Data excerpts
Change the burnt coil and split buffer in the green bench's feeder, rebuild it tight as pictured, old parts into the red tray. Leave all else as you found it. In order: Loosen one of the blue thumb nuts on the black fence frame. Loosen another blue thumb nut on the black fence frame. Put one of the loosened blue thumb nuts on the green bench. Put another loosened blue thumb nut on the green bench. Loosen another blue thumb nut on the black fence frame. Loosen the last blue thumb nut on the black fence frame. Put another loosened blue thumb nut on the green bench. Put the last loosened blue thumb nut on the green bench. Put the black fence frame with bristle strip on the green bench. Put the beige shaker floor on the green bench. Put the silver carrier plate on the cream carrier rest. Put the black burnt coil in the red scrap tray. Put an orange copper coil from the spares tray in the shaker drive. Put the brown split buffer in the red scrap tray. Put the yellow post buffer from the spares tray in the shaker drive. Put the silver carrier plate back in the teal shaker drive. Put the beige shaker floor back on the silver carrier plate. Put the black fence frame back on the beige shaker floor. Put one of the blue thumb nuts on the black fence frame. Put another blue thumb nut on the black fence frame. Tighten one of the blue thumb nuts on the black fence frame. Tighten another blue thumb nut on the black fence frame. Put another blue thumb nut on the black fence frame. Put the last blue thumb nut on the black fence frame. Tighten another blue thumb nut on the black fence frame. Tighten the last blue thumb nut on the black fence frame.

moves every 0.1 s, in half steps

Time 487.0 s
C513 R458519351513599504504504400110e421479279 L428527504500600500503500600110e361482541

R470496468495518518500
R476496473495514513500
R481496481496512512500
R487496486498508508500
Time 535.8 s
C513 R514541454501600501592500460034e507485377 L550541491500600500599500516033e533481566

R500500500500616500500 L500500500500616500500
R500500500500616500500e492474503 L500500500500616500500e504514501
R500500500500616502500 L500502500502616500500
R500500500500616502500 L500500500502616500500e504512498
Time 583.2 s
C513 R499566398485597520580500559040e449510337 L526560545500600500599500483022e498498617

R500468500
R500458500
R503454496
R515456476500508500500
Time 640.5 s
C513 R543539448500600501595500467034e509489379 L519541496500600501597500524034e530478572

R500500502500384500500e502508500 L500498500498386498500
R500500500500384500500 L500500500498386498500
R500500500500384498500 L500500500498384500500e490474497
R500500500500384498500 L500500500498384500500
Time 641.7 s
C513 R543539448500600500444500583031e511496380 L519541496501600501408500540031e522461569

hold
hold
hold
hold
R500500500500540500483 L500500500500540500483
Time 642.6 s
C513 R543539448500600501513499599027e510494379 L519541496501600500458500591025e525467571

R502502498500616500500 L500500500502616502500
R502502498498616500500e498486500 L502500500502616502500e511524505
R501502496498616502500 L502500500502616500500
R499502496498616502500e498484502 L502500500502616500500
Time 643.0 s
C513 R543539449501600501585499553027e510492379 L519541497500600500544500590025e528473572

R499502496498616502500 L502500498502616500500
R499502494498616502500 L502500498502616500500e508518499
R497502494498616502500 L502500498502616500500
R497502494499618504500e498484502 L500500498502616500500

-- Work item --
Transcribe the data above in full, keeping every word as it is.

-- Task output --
Change the burnt coil and split buffer in the green bench's feeder, rebuild it tight as pictured, old parts into the red tray. Leave all else as you found it. In order: Loosen one of the blue thumb nuts on the black fence frame. Loosen another blue thumb nut on the black fence frame. Put one of the loosened blue thumb nuts on the green bench. Put another loosened blue thumb nut on the green bench. Loosen another blue thumb nut on the black fence frame. Loosen the last blue thumb nut on the black fence frame. Put another loosened blue thumb nut on the green bench. Put the last loosened blue thumb nut on the green bench. Put the black fence frame with bristle strip on the green bench. Put the beige shaker floor on the green bench. Put the silver carrier plate on the cream carrier rest. Put the black burnt coil in the red scrap tray. Put an orange copper coil from the spares tray in the shaker drive. Put the brown split buffer in the red scrap tray. Put the yellow post buffer from the spares tray in the shaker drive. Put the silver carrier plate back in the teal shaker drive. Put the beige shaker floor back on the silver carrier plate. Put the black fence frame back on the beige shaker floor. Put one of the blue thumb nuts on the black fence frame. Put another blue thumb nut on the black fence frame. Tighten one of the blue thumb nuts on the black fence frame. Tighten another blue thumb nut on the black fence frame. Put another blue thumb nut on the black fence frame. Put the last blue thumb nut on the black fence frame. Tighten another blue thumb nut on the black fence frame. Tighten the last blue thumb nut on the black fence frame.

moves every 0.1 s, in half steps

Time 487.0 s
C513 R458519351513599504504504400110e421479279 L428527504500600500503500600110e361482541

R470496468495518518500
R476496473495514513500
R481496481496512512500
R487496486498508508500
Time 535.8 s
C513 R514541454501600501592500460034e507485377 L550541491500600500599500516033e533481566

R500500500500616500500 L500500500500616500500
R500500500500616500500e492474503 L500500500500616500500e504514501
R500500500500616502500 L500502500502616500500
R500500500500616502500 L500500500502616500500e504512498
Time 583.2 s
C513 R499566398485597520580500559040e449510337 L526560545500600500599500483022e498498617

R500468500
R500458500
R503454496
R515456476500508500500
Time 640.5 s
C513 R543539448500600501595500467034e509489379 L519541496500600501597500524034e530478572

R500500502500384500500e502508500 L500498500498386498500
R500500500500384500500 L500500500498386498500
R500500500500384498500 L500500500498384500500e490474497
R500500500500384498500 L500500500498384500500
Time 641.7 s
C513 R543539448500600500444500583031e511496380 L519541496501600501408500540031e522461569

hold
hold
hold
hold
R500500500500540500483 L500500500500540500483
Time 642.6 s
C513 R543539448500600501513499599027e510494379 L519541496501600500458500591025e525467571

R502502498500616500500 L500500500502616502500
R502502498498616500500e498486500 L502500500502616502500e511524505
R501502496498616502500 L502500500502616500500
R499502496498616502500e498484502 L502500500502616500500
Time 643.0 s
C513 R543539449501600501585499553027e510492379 L519541497500600500544500590025e528473572

R499502496498616502500 L502500498502616500500
R499502494498616502500 L502500498502616500500e508518499
R497502494498616502500 L502500498502616500500
R497502494499618504500e498484502 L500500498502616500500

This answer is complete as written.